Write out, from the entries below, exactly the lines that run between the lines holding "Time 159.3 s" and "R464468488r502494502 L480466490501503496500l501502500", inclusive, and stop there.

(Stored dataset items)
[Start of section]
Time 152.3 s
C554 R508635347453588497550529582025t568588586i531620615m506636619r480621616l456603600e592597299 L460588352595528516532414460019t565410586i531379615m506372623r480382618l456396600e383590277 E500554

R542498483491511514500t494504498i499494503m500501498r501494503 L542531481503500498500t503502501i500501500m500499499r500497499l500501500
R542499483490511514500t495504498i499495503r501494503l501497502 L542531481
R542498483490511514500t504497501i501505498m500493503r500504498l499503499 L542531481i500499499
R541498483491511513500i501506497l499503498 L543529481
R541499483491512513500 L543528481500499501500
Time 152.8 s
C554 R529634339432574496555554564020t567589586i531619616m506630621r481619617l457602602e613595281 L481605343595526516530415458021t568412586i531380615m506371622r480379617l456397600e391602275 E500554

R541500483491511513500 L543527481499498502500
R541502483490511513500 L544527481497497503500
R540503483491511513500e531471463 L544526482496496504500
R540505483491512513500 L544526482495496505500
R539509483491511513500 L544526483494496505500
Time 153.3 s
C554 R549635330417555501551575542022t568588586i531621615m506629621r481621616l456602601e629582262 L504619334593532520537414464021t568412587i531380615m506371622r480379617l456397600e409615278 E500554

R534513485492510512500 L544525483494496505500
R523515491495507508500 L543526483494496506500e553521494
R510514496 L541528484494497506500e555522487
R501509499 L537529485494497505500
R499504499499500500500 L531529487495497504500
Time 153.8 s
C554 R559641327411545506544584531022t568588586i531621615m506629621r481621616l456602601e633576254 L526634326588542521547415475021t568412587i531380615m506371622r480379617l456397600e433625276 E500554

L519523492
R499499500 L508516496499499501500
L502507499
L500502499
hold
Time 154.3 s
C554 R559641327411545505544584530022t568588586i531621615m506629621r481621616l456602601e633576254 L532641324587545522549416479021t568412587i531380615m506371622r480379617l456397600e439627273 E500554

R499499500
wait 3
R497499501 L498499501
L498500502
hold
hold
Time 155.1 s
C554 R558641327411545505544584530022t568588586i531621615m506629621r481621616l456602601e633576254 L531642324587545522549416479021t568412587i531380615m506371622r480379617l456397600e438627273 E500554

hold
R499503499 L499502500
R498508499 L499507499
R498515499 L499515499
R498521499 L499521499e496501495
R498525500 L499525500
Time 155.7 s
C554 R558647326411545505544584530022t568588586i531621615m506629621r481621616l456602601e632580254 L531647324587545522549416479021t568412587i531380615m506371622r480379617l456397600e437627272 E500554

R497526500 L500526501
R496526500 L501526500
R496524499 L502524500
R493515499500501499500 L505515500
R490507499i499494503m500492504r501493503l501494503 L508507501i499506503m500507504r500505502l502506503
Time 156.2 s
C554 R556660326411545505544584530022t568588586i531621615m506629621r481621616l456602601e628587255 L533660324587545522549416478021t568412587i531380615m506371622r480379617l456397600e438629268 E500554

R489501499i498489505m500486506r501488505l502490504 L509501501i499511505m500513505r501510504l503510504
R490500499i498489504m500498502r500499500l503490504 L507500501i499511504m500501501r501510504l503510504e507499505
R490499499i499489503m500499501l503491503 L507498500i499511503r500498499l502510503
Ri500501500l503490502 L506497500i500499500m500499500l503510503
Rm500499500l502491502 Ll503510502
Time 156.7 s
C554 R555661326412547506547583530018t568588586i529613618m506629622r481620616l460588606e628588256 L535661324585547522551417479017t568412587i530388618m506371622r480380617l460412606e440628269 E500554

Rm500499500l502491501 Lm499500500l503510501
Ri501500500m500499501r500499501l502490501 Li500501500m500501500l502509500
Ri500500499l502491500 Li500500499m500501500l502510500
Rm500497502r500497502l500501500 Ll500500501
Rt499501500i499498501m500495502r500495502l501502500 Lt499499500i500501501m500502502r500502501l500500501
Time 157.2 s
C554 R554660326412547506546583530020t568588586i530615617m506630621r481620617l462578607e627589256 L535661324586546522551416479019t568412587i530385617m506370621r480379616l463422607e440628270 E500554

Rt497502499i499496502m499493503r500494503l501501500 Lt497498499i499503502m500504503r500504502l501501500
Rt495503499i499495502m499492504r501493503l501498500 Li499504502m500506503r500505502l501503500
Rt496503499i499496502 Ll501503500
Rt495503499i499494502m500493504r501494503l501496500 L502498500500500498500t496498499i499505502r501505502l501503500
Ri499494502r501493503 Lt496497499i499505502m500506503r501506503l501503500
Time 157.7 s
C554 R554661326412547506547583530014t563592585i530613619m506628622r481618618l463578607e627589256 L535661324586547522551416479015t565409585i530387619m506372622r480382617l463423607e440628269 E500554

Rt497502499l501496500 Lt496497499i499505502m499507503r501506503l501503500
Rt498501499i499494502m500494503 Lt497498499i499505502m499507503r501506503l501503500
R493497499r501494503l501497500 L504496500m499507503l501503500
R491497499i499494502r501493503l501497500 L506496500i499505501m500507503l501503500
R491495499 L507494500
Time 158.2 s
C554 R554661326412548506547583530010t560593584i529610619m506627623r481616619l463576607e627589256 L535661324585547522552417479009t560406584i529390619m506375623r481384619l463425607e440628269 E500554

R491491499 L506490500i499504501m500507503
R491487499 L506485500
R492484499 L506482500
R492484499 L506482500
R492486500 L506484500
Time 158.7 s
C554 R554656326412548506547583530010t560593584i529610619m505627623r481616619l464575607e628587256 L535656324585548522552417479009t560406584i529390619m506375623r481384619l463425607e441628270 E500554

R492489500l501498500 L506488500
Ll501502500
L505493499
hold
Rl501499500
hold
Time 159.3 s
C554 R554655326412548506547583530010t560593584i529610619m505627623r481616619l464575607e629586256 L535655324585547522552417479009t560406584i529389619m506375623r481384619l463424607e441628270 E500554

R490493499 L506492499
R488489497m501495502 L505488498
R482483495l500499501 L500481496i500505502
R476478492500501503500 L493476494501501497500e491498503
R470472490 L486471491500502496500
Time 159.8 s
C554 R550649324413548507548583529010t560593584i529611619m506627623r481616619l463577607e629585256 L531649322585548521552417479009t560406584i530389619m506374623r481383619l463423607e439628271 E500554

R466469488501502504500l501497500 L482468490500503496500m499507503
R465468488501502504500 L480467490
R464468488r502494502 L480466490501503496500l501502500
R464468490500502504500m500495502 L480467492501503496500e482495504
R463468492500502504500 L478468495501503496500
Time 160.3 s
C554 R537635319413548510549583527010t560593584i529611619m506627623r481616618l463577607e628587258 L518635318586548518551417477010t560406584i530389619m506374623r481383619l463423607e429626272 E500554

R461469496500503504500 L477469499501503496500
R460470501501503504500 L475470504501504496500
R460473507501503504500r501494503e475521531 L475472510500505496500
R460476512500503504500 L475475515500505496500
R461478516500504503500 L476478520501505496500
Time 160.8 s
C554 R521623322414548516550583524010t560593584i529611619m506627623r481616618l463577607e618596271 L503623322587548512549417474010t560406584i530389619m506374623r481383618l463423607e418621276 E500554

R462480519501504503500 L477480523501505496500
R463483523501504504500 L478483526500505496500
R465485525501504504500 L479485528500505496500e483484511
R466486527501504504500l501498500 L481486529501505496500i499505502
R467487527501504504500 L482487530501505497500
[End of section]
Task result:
Time 159.3 s
C554 R554655326412548506547583530010t560593584i529610619m505627623r481616619l464575607e629586256 L535655324585547522552417479009t560406584i529389619m506375623r481384619l463424607e441628270 E500554

R490493499 L506492499
R488489497m501495502 L505488498
R482483495l500499501 L500481496i500505502
R476478492500501503500 L493476494501501497500e491498503
R470472490 L486471491500502496500
Time 159.8 s
C554 R550649324413548507548583529010t560593584i529611619m506627623r481616619l463577607e629585256 L531649322585548521552417479009t560406584i530389619m506374623r481383619l463423607e439628271 E500554

R466469488501502504500l501497500 L482468490500503496500m499507503
R465468488501502504500 L480467490
R464468488r502494502 L480466490501503496500l501502500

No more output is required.